Выбрав место, где саксаул был рослее и гуще, Керим остановил отару, сам устроился в редкой, пятнистой тени кипятить на костре чай.
Только забурлила в закопченной тунче вода, как до его острого слуха донесся глухой шум приближающейся отары. Он встал, из-под ладони вглядываясь в парящую даль.
Отара приближалась в клубах пыли. Впереди ехал на коне человек в меховой шапке-ушанке. За плечами у него Керим разглядел винтовку.
Всадник приблизился, сдерживая коня, крикнул:
— Эй, ты, поди-ка сюда! Да поживей!
Наглость незнакомца не понравилась Кериму, но он все же пошел навстречу, вглядываясь в его желтое лицо с маленькими, злыми глазами.
— Ну, что ты еще скажешь? — спросил он, взяв коня под уздцы, готовясь, если дойдет до этого, стащить грубияна на землю.
— Так-то ты встречаешь гостей, — изменил тон желтолицый. — А говорят, чабаны приветливый народ. Напои чаем, устал я.
Керим отпустил лошадь.
— Чай готов, пей.
К ним подошел старик с сухим морщинистым лицом, остановился, опершись на чабанскую крючковатую на конце палку.
— Чего встал! — прикрикнул на него всадник. — Иди к отаре, у меня разговор с чабаном. Скоро тронемся дальше.
— Пусть и он отдохнет, — вступился за старика Керим, — зачем гонишь?
Желтолицый промолчал, тяжело слез с коня, потоптался, разминая затекшие ноги.
— Загони отару вон в ту ложбину и приходи пить чай, — сказал старому чабану Керим. — Я свежего заварил, яшули.
Старик кивнул благодарно.
— Чьих овец пасешь? — спросил желтолицый, сбросив под куст саксаула халат и усаживаясь на нем.
— Атанияз-бая.
— А-а… Добрые овцы. Ты, видно, хороший чабан. А это отара Нукер-бая.
— Одноглазого? — поинтересовался Керим.
Приезжий бросил на него быстрый взгляд.
— Знаешь его?
— Откуда же?.. Слышал просто.
Подошел старый чабан, с молитвой присел в сторонке. Керим, приложив правую руку к груди, левой протянул ему пиалу с чаем. Старик принял с таким же жестом, но опасливо посмотрел на желтолицего. Тот проворчал:
— Пей, ешь свой чурек, и будем собираться.
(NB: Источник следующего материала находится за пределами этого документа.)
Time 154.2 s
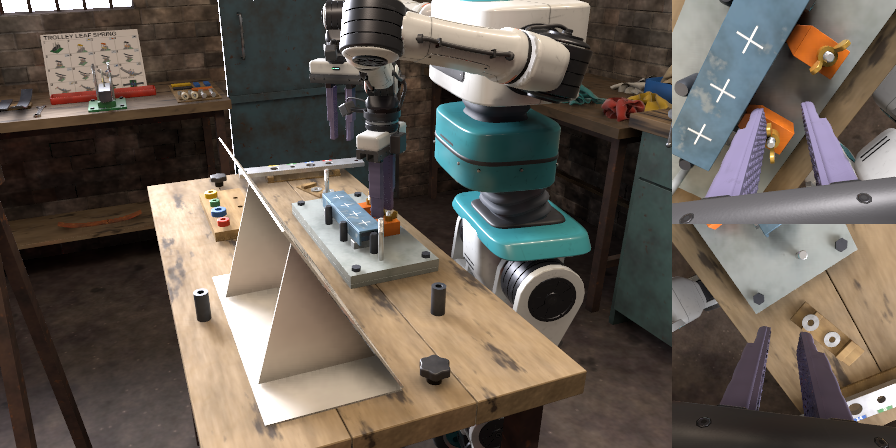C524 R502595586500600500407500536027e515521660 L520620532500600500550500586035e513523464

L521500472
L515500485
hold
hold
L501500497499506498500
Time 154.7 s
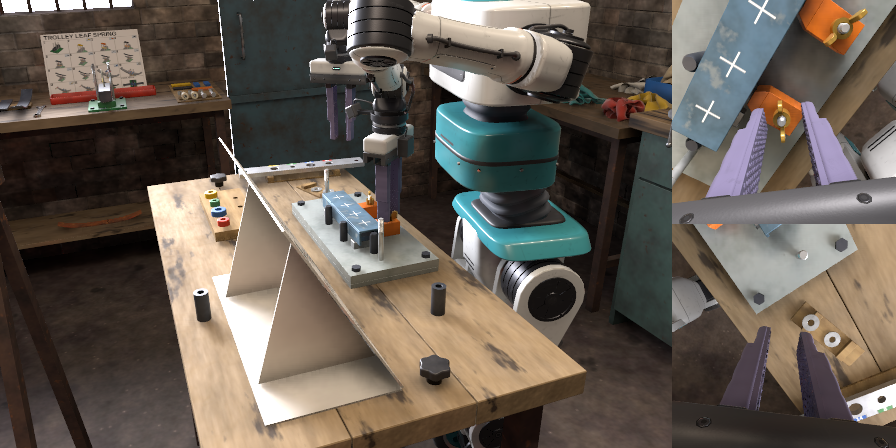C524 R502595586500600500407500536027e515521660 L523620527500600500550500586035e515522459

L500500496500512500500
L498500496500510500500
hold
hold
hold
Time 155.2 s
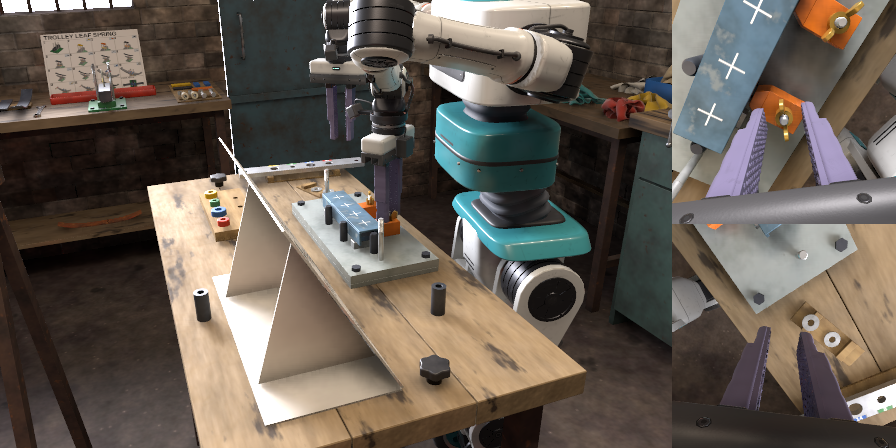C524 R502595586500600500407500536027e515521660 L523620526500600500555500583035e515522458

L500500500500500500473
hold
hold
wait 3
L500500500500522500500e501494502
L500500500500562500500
Винтовка лежала у него на подвернутых ногах, и Керим сразу вспомнил: этот человек приезжал с Ниязкули на коне в тот весенний вечер, когда срочно вызвал его к себе Атанияз-бай.
— У меня кусок в горло не идет, — жалуясь, сказал старик. — Ты не тащи меня за собой, Карабай, отпусти с миром.
— Я обещал Нукеру задержать тебя, пока не пристроим отару, и я сдержу слово, — рассердился Карабай. — Учись, старый, у атаниязовского чабана — делает человек свое дело, не перечит хозяину, не бежит в поселок, сломя голову. Придет время отпущу, катись на все четыре стороны, а пока помалкивай.